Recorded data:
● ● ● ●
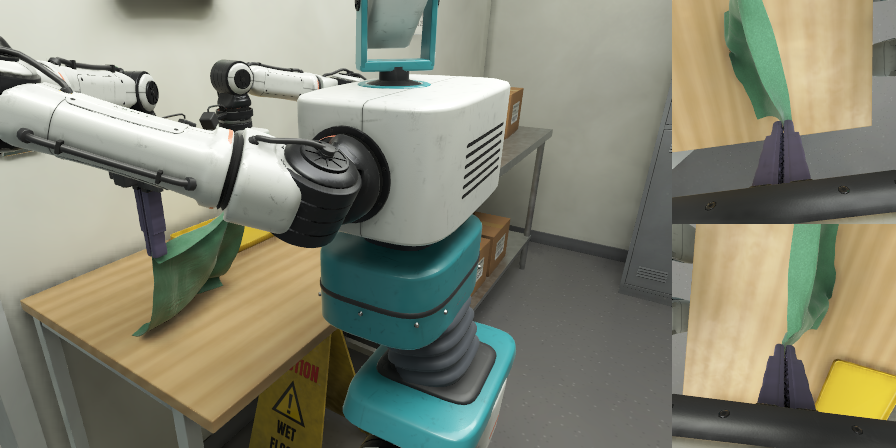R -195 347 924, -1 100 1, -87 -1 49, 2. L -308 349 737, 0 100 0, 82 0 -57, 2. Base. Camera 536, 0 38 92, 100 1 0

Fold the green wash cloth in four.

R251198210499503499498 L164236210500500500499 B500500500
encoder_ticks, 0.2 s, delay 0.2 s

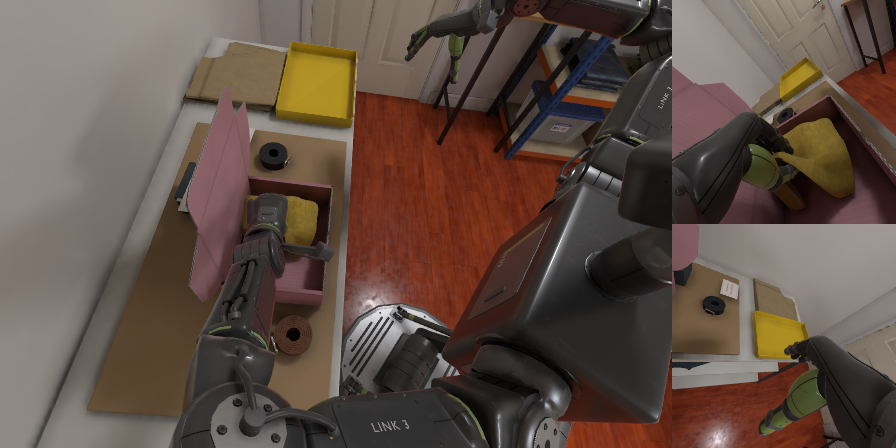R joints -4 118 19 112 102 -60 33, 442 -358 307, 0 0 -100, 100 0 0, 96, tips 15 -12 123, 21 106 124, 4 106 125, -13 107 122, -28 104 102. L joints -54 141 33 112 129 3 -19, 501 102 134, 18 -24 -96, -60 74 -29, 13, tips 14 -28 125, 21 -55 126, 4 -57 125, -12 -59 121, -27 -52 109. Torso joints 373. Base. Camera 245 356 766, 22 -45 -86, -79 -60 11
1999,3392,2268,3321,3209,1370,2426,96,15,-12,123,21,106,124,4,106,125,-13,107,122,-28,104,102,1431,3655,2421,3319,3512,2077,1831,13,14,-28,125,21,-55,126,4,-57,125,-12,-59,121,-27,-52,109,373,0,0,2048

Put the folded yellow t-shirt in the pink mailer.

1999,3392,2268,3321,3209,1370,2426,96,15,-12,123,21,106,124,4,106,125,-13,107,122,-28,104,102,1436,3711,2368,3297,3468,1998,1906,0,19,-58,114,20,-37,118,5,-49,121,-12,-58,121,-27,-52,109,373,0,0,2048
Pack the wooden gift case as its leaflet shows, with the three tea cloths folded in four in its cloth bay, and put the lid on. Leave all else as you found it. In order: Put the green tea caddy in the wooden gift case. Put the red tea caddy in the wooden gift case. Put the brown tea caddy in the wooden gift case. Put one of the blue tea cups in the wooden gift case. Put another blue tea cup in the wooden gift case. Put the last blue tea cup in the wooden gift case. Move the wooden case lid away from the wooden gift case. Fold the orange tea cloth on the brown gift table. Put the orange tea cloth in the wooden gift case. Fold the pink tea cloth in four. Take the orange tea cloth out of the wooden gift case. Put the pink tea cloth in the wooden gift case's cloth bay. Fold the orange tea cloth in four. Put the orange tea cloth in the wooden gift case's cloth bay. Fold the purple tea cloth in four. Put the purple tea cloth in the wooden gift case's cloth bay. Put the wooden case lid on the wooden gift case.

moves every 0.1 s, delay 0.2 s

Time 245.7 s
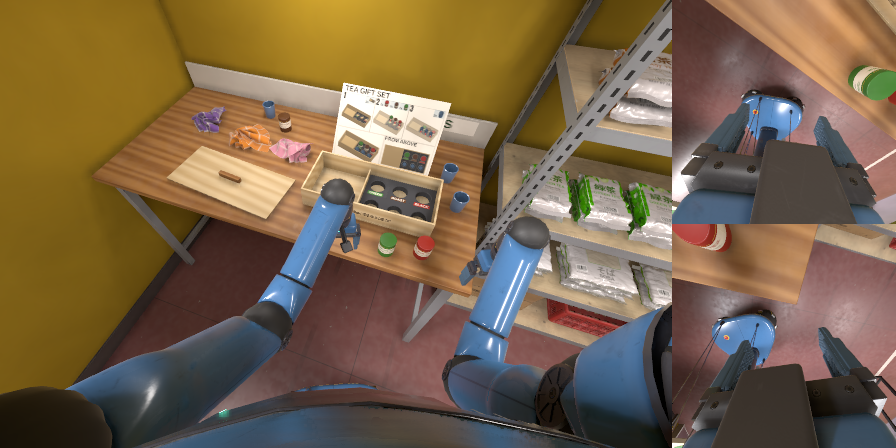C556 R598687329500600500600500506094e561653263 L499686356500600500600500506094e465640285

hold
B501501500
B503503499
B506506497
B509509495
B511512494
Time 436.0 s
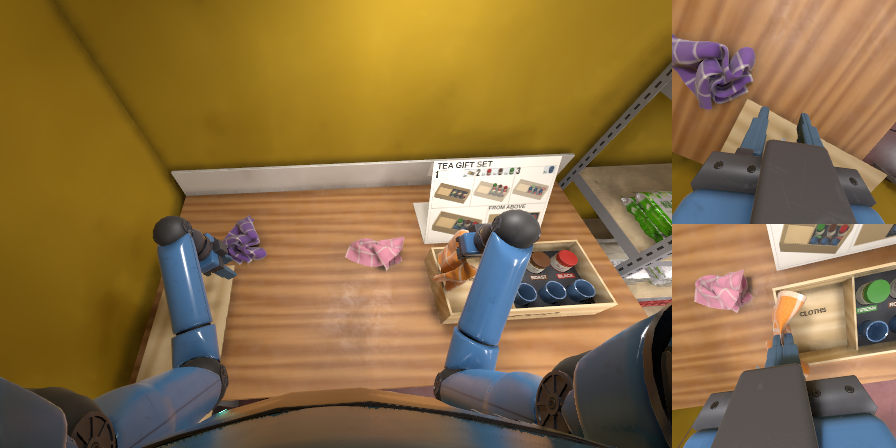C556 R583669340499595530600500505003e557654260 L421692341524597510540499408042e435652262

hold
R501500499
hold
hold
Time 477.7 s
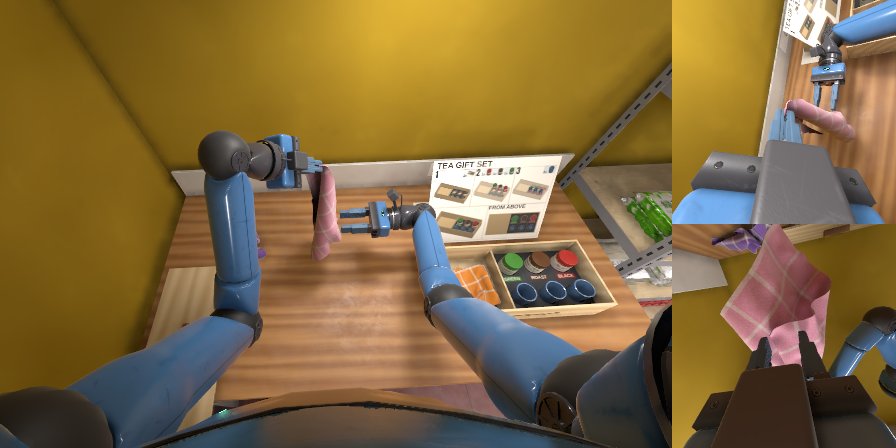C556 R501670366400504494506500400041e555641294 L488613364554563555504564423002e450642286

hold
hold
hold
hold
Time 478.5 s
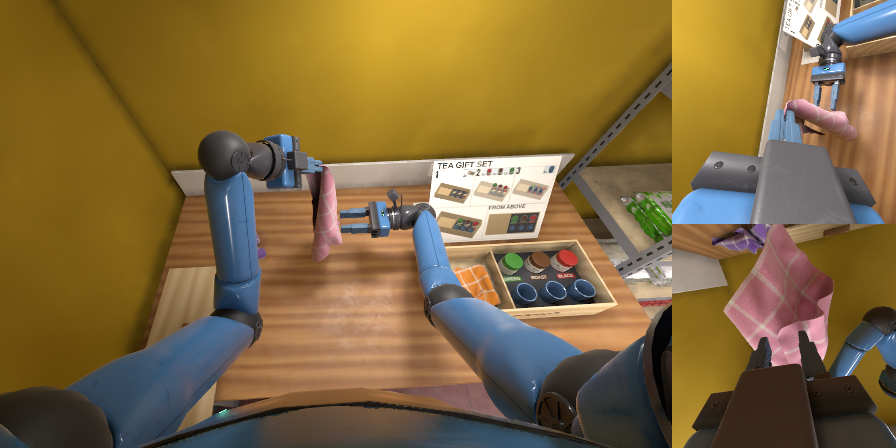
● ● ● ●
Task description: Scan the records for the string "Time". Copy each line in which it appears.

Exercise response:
Time 245.7 s
Time 436.0 s
Time 477.7 s
Time 478.5 s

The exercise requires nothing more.